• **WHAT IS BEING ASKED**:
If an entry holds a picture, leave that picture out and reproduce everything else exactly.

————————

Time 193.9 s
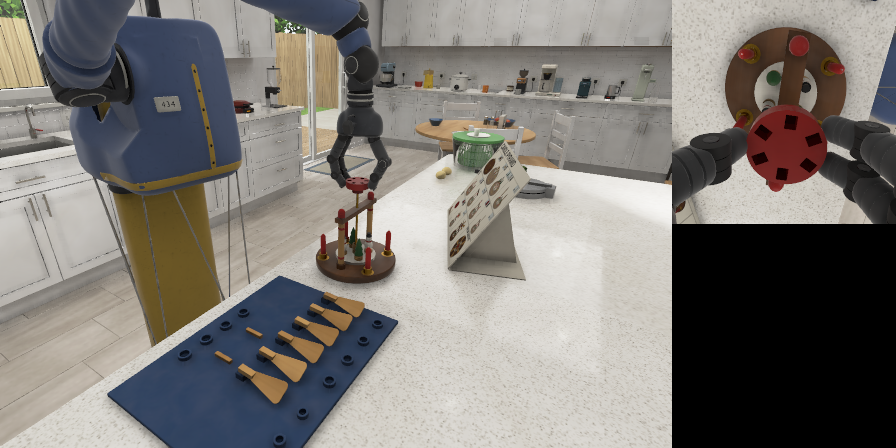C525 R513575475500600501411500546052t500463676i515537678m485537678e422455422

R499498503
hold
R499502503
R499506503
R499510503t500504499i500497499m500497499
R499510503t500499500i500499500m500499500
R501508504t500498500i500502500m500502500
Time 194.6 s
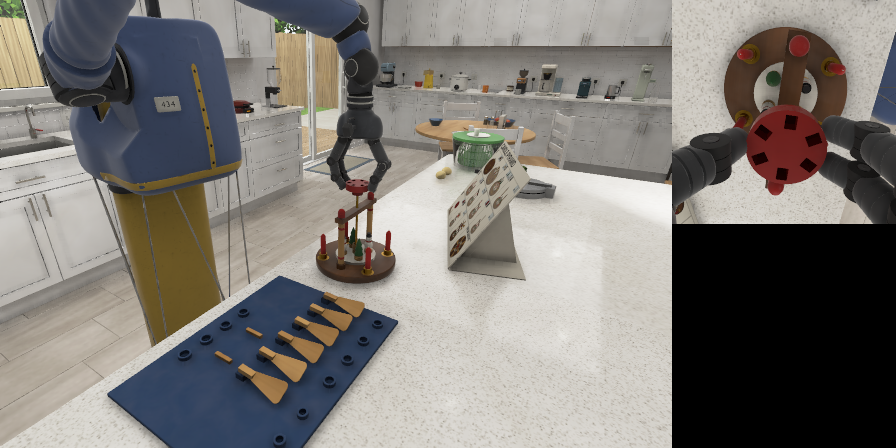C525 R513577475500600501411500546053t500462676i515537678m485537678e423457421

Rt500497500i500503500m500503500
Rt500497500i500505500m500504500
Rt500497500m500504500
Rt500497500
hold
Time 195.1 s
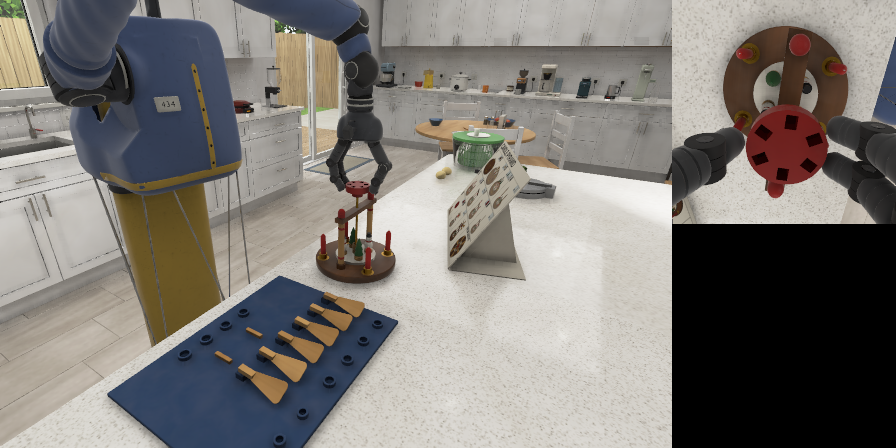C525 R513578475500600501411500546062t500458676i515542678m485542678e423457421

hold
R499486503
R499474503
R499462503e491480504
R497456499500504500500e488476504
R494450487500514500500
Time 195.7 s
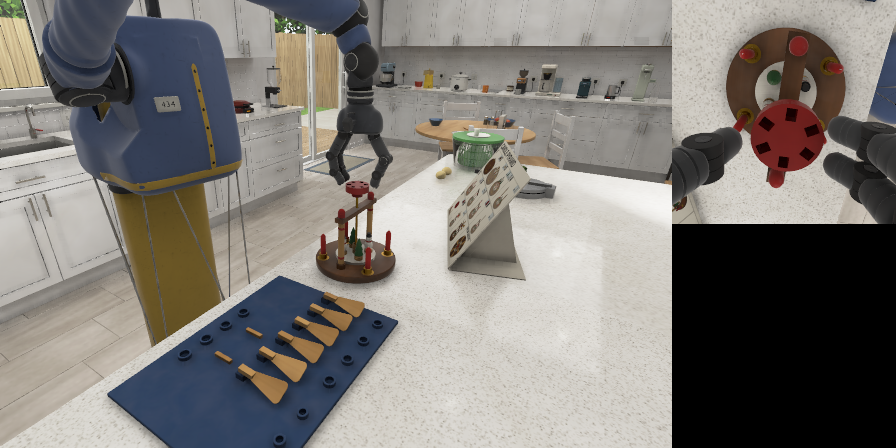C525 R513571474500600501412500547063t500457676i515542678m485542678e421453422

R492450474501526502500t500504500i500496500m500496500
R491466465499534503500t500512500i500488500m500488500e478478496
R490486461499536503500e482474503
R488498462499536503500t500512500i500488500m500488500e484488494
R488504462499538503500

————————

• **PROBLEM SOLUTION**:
Time 193.9 s
C525 R513575475500600501411500546052t500463676i515537678m485537678e422455422

R499498503
hold
R499502503
R499506503
R499510503t500504499i500497499m500497499
R499510503t500499500i500499500m500499500
R501508504t500498500i500502500m500502500
Time 194.6 s
C525 R513577475500600501411500546053t500462676i515537678m485537678e423457421

Rt500497500i500503500m500503500
Rt500497500i500505500m500504500
Rt500497500m500504500
Rt500497500
hold
Time 195.1 s
C525 R513578475500600501411500546062t500458676i515542678m485542678e423457421

hold
R499486503
R499474503
R499462503e491480504
R497456499500504500500e488476504
R494450487500514500500
Time 195.7 s
C525 R513571474500600501412500547063t500457676i515542678m485542678e421453422

R492450474501526502500t500504500i500496500m500496500
R491466465499534503500t500512500i500488500m500488500e478478496
R490486461499536503500e482474503
R488498462499536503500t500512500i500488500m500488500e484488494
R488504462499538503500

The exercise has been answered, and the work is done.